In other news, spent today at the pool with the future hubby and my best friend. Worked on my tan, sunburned my face…but I’m not in near as bad shape as my poor pale Irish fiancee. He’s passed out on the couch nursing his sunburned arms, legs, shoulders and chest. I tried to get him to wear my sun screen. He wouldn’t listen!!! We did actually get to have a nice dinner – stuffed shells with meat sauce and garlic bread. Now my world’s noisiest dishwasher is cleaning up the aftermath while my world’s noisiest washing machine cleans his clothes. Too bad it’s our only night off together and he’s unconscious. Go figure.
June 6, 2011 § Leave a comment
Yesterday was the 2nd weigh-in on this particular weight loss journey. I expected a gain after eating rather piggish at two different events/parties this past week. I also hardly worked out because it’s been killing my knees (hoping that someday stops).
Despite all these factors, I managed to lose 0.6 pounds. Not a huge loss, but it’s still a loss. As for that I can’t really complain.
I just wish I wasn’t so hungry all the time when I actually stuck to the plan. I try to eat fiber and protein and drink lots of water to feel more full, but it isn’t working. Ugh.

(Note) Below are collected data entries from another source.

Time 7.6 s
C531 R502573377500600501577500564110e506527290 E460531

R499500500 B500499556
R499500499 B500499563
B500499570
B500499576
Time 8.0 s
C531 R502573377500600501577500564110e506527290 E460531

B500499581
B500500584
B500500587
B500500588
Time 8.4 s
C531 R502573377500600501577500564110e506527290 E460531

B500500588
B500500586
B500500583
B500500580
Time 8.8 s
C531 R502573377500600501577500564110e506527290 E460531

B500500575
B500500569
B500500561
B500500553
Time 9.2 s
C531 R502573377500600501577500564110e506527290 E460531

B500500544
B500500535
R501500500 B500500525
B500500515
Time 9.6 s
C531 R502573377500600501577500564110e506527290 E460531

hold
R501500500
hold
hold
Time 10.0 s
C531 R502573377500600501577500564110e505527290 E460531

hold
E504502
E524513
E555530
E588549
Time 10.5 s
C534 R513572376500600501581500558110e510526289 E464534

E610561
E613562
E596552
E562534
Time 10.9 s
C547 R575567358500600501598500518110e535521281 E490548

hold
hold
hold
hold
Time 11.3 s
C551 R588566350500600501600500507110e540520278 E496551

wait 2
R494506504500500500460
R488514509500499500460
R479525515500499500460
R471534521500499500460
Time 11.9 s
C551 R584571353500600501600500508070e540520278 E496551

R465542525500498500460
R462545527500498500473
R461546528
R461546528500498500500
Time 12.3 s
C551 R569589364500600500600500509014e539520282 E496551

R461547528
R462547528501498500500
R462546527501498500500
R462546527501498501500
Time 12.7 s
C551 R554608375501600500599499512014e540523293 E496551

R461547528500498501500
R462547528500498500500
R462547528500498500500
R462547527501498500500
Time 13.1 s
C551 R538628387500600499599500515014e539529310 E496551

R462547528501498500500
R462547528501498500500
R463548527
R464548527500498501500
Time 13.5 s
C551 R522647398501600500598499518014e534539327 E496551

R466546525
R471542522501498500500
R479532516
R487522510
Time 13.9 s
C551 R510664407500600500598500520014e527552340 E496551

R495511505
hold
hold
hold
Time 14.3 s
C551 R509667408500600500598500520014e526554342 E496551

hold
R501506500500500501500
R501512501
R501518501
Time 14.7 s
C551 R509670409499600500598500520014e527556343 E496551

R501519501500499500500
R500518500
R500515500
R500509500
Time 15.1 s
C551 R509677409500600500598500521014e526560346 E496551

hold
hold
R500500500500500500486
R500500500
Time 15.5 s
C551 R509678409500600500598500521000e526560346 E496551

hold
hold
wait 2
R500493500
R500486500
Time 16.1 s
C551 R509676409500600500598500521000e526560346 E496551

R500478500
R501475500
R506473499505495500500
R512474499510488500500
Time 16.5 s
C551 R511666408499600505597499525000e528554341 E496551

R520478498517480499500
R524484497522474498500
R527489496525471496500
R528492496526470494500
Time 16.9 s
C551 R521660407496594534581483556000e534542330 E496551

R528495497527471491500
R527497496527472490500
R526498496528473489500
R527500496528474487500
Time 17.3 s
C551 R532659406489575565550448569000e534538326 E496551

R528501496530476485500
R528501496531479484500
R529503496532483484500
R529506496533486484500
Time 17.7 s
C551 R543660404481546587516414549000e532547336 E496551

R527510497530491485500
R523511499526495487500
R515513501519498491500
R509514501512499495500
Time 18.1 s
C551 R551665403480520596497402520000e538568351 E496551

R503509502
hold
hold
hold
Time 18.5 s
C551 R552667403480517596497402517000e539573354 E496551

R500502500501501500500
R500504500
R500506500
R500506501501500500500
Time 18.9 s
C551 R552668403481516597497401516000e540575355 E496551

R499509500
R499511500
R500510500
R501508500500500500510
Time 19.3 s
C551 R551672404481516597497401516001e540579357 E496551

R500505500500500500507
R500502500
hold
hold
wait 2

Let’s see what this week brings.
June 1, 2011 § 1 Comment
After a really bad eating day Monday and forgetting to eat for the majority of yesterday, I’m getting back on track today. I went to the gym and got some cardio in (after a good breakfast of course) and have tracked all food and activity today so far.
I was kind of bummed because the shorts I wanted to wear tonight are way too small, but instead of pigging out like I would normally do to make myself feel better, I’m going to try to make fitting into them this summer a goal. Well, they’re not way to small — they’re like one size too small. Maybe being able to wear them by the 4th of July is a reasonable goal?
We went grocery shopping last night and didn’t buy any junk food. Lots of fruit and fresh veggies. Cereal, yogurt, whole grain bread, turkey sausage, blah blah blah. We did got to the Olive Garden for dinner last night but I made sure to only eat half of my meal and save the other half for lunch today. Usually I gorge myself and grossly overeat there, but I didn’t! Hooray for non-scale victories.
Tonight, my best girl and I are headed to Cirque de Soleil TOTEM. I’ve never seen Cirque so I’m super excited. She’s making us some sort of yummy dinner first, she’s an awesome cook, can’t wait.